The Air Force, however, was still more interested in the XLR10, and on 4 February 1955 it asked Reaction Motors for additional information on that engine. On the same day, however, Reaction Motors and the X-15 Project Office held a meeting during which the company detailed a significant development program to man-rate the XLR-10 for the X-15. Given the development effort required for either engine, the company believed the XLR30 would ultimately be a better engine. After a meeting between the Air Materiel Command and the X-15 Project Office, the government advised Reaction Motors to "make all further estimates on the basis of the XLR30’s development." [6]
Concurrently, the Air Materiel Command had also been in discussions with the other three engine manufacturers. The fact that the other manufacturers showed a somewhat lower level of interest than Reaction Motors is understandable-after all, Reaction Motors engines had powered most of the rocket-equipped X-planes since the original XS-1. In fact, by this time North American had already requested that the Air Force withdraw the NA-5400 from consideration. On 18 March 1955, the Air Force supplied the prospective airframe contractors with the specifications on the three remaining engines. The Air Force expected that a flight engine would be available to the winning contractor within 30 months.-^
The X-15 Project Office released its analysis of the data provided by the engine manufacturers on 22 March 1955. One of the comments was that generating the necessary 50,000 lbf would require multiple Bell and Aerojet engines.
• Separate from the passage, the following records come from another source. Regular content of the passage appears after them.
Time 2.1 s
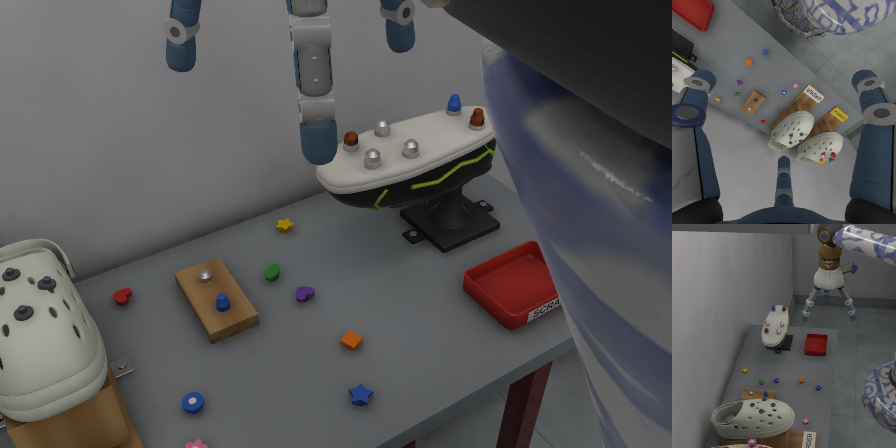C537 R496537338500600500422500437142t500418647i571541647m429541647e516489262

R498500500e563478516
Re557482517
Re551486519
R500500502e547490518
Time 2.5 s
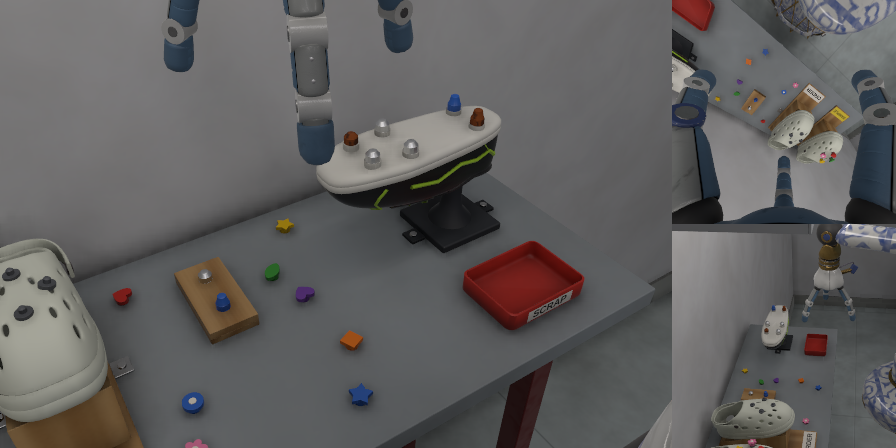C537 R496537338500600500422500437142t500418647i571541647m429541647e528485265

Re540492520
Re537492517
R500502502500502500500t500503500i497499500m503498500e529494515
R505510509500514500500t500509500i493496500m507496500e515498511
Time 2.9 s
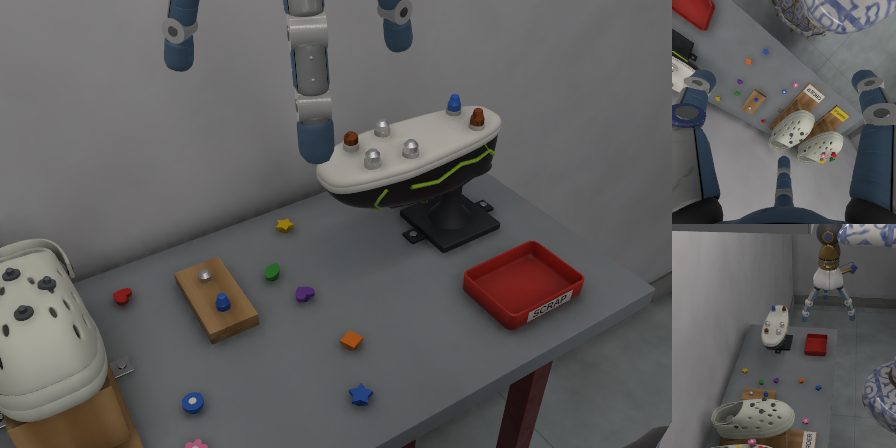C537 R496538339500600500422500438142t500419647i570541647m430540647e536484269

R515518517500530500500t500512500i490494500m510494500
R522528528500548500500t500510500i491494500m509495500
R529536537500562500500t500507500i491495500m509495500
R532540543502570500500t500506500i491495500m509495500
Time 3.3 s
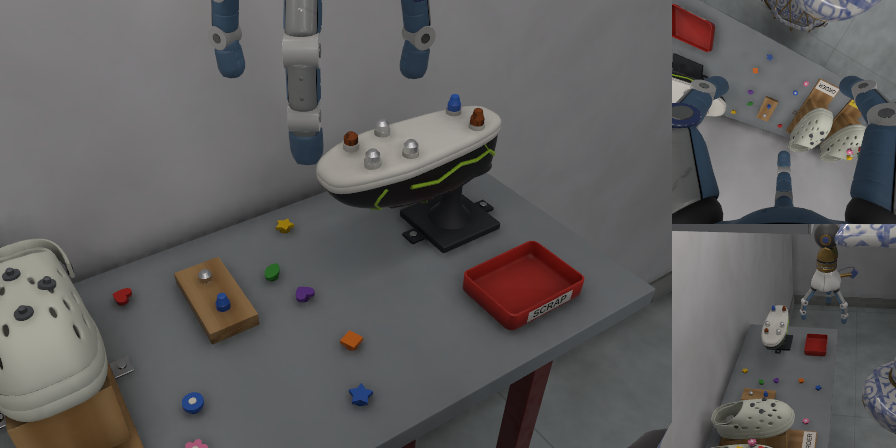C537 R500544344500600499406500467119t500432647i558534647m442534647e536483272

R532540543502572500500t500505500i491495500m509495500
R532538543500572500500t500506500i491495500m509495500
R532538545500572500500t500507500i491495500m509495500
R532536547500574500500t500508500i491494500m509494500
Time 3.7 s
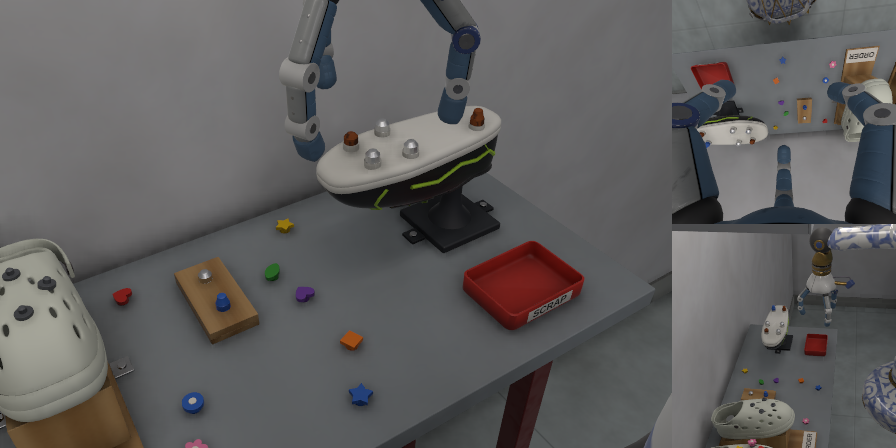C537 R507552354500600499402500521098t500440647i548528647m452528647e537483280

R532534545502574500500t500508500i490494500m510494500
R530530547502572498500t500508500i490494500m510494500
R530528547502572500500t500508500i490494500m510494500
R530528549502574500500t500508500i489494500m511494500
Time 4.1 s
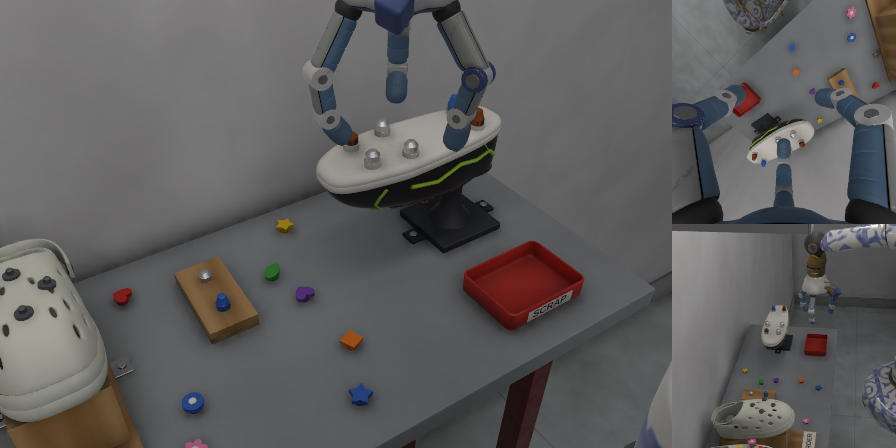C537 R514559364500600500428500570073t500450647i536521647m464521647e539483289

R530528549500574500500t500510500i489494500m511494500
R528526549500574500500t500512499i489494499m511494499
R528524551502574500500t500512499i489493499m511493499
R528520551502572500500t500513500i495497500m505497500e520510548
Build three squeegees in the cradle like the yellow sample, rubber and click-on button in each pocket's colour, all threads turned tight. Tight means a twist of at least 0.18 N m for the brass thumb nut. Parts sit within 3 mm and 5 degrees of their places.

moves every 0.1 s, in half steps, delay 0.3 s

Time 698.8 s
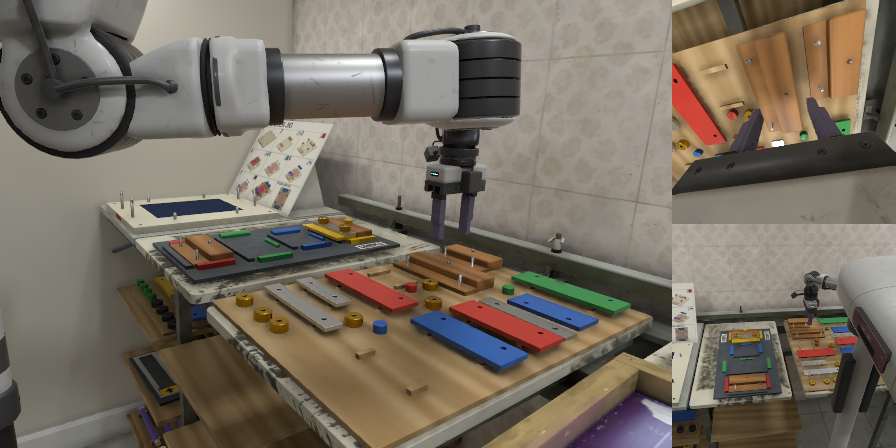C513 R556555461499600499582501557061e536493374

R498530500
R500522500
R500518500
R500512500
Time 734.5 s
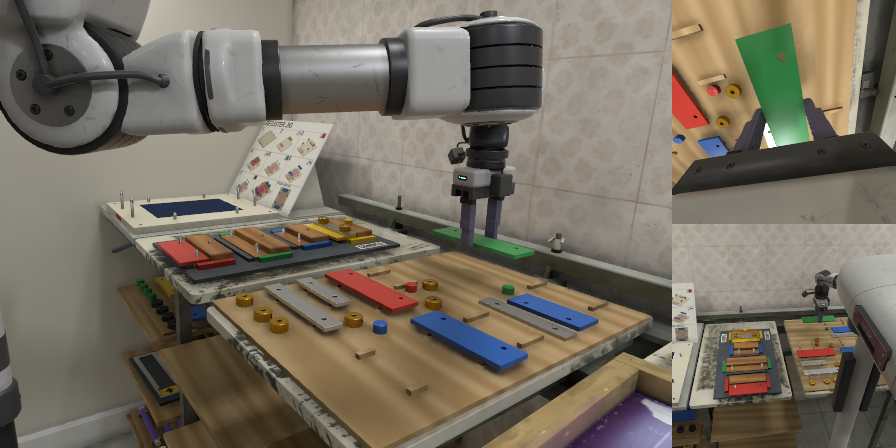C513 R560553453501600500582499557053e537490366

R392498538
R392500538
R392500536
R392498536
The X-15 Project Office made clear that the final engine was not a production item, and that the amount of available propellants was the only limit to the operating time of the engine.[8]
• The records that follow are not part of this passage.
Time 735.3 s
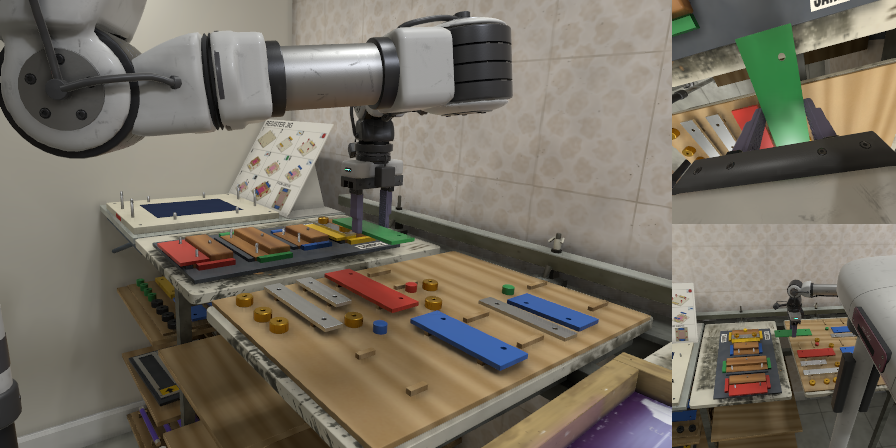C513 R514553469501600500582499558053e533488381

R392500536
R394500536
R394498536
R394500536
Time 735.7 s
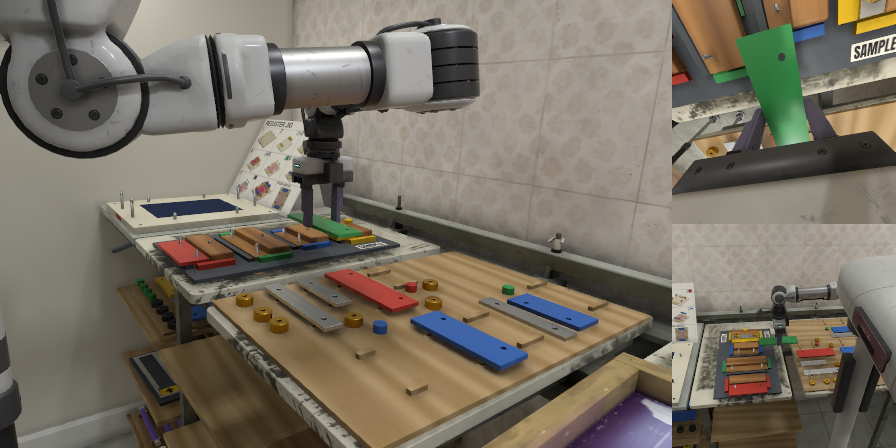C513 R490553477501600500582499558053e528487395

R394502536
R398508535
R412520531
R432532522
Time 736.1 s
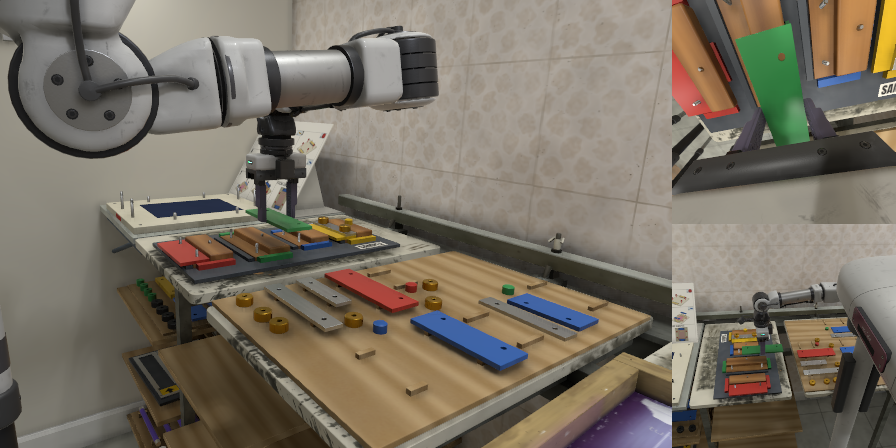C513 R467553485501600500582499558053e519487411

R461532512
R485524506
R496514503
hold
After much discussion, the Air Force decided to release a request for proposal for the X-15 engine that was separate from the airframe competition. On 26 April, Headquarters ARDC requested that "the engine program be subjected to a final critical review apart from, but concurrent with the evaluation of the airframe proposals." The Power Plant Laboratory, NACA, and Navy would complete their engine evaluations by 12 July. The evaluation was to come to one of three conclusions: 1) that one engine was so superior to the others that its use would be mandated, 2) that one engine was so inferior that its use would be forbidden, or 3) that all of the engines were so nearly comparable that the choice would be left to the airframe contractor. The WADC scheduled the final engine evaluation meeting for 28 June, although this later slipped to 67 July.[9]